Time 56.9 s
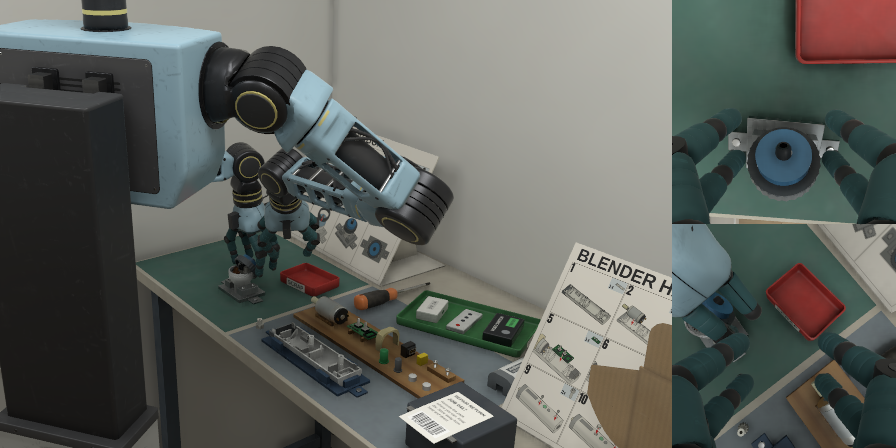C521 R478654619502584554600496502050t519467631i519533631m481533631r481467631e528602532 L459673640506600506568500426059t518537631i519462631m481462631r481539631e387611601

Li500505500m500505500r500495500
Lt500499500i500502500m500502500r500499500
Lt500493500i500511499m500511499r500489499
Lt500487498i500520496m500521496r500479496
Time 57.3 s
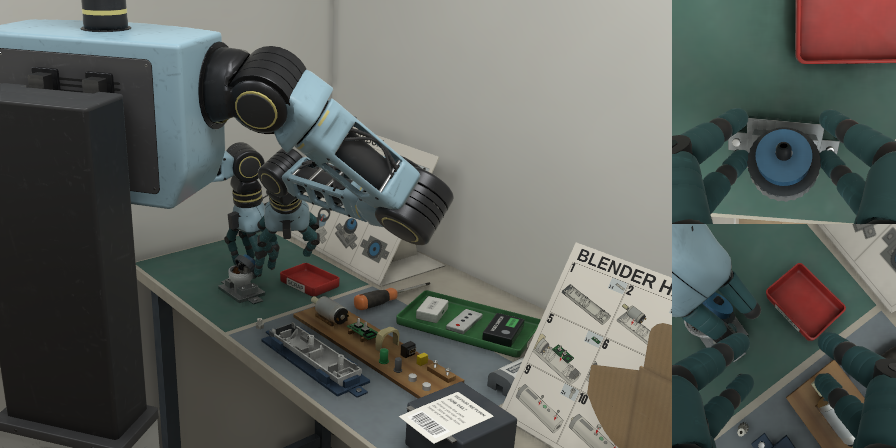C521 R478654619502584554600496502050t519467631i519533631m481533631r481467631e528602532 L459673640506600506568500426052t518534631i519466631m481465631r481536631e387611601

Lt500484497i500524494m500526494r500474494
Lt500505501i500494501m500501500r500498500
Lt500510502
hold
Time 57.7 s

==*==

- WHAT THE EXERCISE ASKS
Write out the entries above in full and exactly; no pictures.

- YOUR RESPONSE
Time 56.9 s
C521 R478654619502584554600496502050t519467631i519533631m481533631r481467631e528602532 L459673640506600506568500426059t518537631i519462631m481462631r481539631e387611601

Li500505500m500505500r500495500
Lt500499500i500502500m500502500r500499500
Lt500493500i500511499m500511499r500489499
Lt500487498i500520496m500521496r500479496
Time 57.3 s
C521 R478654619502584554600496502050t519467631i519533631m481533631r481467631e528602532 L459673640506600506568500426052t518534631i519466631m481465631r481536631e387611601

Lt500484497i500524494m500526494r500474494
Lt500505501i500494501m500501500r500498500
Lt500510502
hold
Time 57.7 s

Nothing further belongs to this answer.